= India Becoming =

2012 book by Akash Kapur

India Becoming is a book by author Akash Kapur. The book is an account of change and transformation in modern India. It was selected by The New Yorker and The New Republic as a Best Book of 2012, and Newsweek as one of its three Must Reads on Modern India.

==Brief Summary==
India Becoming, by the Harvard University trained social anthropologist Akash Kapur, is an in-depth study of simple average people from a nondescript town in South India, their mundane life and their struggle to survive the vicissitudes of the burgeoning society that modernization has thrown their way. In this debut attempt, Kapur chose to go to such great lengths to depict the real-life stories and experiences of people that it took him five years to finish the book.

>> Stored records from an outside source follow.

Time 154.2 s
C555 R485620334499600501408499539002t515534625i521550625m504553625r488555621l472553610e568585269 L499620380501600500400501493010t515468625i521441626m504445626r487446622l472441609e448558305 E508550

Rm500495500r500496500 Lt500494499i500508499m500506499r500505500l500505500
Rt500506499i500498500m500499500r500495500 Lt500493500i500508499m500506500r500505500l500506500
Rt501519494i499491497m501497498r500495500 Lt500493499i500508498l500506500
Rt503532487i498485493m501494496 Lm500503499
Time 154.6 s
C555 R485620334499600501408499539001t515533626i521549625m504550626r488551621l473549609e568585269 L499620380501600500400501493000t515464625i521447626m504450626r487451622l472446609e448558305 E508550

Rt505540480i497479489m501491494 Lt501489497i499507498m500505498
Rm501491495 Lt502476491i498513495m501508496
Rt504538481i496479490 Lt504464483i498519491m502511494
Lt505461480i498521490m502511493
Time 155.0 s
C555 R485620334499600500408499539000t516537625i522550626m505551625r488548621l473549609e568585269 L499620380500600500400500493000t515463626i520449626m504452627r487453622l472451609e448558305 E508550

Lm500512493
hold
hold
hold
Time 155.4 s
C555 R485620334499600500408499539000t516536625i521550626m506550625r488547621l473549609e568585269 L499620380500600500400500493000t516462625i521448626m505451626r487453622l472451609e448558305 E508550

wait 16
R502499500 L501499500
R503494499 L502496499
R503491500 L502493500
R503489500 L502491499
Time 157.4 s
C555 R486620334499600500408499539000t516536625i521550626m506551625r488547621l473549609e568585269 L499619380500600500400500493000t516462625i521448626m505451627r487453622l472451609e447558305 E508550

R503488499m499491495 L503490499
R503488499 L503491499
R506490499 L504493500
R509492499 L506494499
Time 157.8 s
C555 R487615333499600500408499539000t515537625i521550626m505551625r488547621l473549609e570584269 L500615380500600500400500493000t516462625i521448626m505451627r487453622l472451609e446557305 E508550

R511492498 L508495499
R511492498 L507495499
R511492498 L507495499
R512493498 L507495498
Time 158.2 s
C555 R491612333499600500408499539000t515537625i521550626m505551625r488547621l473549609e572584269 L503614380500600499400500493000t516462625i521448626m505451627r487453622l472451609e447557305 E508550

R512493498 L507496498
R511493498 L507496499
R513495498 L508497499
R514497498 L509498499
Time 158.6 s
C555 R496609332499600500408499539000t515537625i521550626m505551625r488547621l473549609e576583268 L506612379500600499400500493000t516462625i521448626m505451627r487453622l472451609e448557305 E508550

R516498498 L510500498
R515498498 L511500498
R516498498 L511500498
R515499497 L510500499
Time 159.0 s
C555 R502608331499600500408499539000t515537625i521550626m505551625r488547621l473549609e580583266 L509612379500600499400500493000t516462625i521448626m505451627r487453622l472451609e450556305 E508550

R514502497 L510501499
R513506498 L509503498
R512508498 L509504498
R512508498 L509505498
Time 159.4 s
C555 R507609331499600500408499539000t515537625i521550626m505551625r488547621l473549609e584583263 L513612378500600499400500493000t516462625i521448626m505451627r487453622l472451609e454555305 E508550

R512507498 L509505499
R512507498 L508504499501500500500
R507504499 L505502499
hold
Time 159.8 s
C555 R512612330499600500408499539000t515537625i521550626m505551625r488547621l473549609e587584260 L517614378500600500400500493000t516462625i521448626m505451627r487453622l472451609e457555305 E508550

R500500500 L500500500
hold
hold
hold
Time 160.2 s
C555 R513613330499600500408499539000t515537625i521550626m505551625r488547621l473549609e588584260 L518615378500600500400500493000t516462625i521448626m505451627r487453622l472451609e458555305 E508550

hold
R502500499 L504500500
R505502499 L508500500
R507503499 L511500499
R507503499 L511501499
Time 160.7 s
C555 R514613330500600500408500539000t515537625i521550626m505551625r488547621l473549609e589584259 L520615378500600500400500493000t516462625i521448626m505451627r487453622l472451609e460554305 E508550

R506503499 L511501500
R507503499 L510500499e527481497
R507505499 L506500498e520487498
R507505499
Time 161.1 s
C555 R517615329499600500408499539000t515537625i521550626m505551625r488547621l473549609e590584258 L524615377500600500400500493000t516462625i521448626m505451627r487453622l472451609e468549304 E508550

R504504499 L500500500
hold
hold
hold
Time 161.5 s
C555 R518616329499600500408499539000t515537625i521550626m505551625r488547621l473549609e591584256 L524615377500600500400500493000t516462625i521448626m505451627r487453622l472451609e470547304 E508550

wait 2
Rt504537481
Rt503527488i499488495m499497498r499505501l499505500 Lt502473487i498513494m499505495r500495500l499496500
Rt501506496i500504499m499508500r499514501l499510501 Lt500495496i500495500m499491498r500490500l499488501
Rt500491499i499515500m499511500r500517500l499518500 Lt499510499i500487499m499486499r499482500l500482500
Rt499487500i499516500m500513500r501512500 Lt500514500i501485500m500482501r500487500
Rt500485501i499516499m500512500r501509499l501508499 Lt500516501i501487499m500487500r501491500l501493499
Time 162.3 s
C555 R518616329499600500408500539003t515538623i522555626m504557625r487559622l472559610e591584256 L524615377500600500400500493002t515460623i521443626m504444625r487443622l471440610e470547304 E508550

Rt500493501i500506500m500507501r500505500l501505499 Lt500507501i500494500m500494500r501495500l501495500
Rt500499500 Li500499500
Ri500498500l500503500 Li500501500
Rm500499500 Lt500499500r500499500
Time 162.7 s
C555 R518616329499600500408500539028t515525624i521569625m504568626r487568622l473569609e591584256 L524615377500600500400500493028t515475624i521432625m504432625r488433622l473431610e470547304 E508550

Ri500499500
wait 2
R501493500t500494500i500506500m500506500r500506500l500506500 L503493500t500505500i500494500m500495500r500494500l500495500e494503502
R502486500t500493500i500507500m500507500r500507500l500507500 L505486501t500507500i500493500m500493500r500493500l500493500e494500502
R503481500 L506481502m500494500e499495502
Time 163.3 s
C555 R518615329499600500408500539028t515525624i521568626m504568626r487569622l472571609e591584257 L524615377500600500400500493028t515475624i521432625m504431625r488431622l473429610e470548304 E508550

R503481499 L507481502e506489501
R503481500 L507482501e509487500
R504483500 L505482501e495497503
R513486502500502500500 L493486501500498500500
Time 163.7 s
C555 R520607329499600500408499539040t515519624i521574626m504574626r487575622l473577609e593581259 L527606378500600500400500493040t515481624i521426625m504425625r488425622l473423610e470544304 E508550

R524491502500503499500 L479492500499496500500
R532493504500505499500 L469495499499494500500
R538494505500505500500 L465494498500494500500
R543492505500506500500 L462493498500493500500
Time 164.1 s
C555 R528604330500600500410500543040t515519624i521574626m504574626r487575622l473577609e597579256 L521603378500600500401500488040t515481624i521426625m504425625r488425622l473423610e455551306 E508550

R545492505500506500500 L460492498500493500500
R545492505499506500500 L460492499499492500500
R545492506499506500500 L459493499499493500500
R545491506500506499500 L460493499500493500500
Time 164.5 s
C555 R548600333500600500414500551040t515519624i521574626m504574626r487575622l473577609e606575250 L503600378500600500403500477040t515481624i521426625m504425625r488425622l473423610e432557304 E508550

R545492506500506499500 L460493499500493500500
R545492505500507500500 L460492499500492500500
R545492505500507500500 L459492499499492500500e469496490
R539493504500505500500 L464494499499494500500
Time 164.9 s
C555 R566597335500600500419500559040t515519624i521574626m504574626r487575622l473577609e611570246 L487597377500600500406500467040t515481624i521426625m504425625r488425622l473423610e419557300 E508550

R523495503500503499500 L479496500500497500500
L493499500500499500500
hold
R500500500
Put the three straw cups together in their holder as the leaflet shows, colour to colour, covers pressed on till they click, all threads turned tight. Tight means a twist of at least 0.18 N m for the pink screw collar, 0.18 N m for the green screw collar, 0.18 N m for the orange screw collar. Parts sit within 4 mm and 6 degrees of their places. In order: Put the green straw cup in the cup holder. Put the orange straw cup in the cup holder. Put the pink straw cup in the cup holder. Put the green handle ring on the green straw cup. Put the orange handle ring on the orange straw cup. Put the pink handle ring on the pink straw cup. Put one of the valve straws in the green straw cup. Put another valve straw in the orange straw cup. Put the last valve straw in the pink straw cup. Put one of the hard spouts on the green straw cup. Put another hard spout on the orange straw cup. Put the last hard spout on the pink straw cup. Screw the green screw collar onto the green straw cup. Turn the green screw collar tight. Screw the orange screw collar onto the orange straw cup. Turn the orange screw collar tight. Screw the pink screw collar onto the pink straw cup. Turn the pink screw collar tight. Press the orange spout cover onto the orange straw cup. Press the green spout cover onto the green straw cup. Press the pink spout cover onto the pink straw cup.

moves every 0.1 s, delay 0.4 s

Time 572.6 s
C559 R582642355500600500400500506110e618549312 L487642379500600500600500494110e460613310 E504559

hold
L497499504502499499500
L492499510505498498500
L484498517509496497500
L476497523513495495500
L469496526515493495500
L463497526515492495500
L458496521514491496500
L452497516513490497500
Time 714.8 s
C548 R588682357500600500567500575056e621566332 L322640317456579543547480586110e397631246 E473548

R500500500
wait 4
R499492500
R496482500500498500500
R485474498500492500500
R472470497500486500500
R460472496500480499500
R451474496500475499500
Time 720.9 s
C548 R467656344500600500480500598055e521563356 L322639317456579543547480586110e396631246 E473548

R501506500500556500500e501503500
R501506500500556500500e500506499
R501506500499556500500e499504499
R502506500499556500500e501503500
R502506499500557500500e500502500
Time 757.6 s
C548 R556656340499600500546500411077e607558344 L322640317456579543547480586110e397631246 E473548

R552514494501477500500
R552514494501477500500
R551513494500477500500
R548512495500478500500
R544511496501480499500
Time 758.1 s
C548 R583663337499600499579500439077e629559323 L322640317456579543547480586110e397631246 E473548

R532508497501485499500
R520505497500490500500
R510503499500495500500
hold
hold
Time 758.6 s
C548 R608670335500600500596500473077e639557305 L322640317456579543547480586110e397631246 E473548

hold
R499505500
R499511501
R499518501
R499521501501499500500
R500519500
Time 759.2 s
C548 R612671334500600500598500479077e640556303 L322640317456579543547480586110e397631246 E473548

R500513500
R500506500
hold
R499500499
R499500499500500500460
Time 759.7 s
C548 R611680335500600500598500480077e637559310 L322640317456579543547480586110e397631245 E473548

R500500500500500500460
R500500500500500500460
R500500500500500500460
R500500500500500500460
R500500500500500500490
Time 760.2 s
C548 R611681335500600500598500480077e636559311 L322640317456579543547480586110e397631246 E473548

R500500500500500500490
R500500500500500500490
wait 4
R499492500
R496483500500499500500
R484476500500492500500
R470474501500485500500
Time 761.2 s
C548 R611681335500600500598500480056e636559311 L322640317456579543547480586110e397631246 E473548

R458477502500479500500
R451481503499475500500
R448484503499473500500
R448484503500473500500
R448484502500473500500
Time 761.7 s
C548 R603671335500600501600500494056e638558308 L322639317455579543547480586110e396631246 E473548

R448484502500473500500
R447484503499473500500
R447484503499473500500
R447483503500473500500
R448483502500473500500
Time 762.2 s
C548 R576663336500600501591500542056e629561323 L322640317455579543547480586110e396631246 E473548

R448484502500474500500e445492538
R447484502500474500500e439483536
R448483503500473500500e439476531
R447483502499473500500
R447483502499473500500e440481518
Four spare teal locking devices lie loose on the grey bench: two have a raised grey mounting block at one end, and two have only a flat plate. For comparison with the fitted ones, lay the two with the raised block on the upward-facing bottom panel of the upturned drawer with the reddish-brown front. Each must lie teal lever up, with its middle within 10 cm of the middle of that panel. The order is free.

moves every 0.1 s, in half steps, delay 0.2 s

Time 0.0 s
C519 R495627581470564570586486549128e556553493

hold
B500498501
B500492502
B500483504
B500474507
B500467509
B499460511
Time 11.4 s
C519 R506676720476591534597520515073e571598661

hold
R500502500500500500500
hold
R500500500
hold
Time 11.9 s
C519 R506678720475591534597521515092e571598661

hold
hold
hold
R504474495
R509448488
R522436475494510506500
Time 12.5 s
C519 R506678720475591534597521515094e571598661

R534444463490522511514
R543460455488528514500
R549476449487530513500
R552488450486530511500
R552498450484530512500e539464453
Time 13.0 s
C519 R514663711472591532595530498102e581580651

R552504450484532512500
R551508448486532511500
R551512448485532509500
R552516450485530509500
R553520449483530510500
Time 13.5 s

Kapur, in this book, expresses his views on the outcomes of rapid urbanization and its effects on people across different social strata, in both rural areas and major cities, including his hometown in Tamil Nadu and the cities of Mumbai, Bangalore, and Chennai. The book’s real-life characters reflect these themes in detail.

Born to an Indian father and American mother, Kapur's early life was spent in India. He left for US when he was 16 and started his academic years there. He came back to India in 2003 to settle down permanently. "I was coming home, but in many ways, it was to a home I didn't recognize anymore" says the one-time "Letter From India" columnist for the International Herald Tribune and The New York Times. A book of hybrid nonfiction, India Becoming presents an imagined geography of 2010s Delhi and India as experienced and created by an Indian returnee migrant author.

As Mendes and Lau argue, Kapur's text reflects "some of the enduring key themes involved in the reinvention and restoration of imagined geographies, such as assimilation vs alienation/anomie and tradition vs modernity." To quote an excerpt from his book: "Einstein once wrote of America that its people were "always becoming, never being", but it was in India now that I felt that sense of newness, of perpetual reinvention and forward momentum that I had felt when I first moved to America".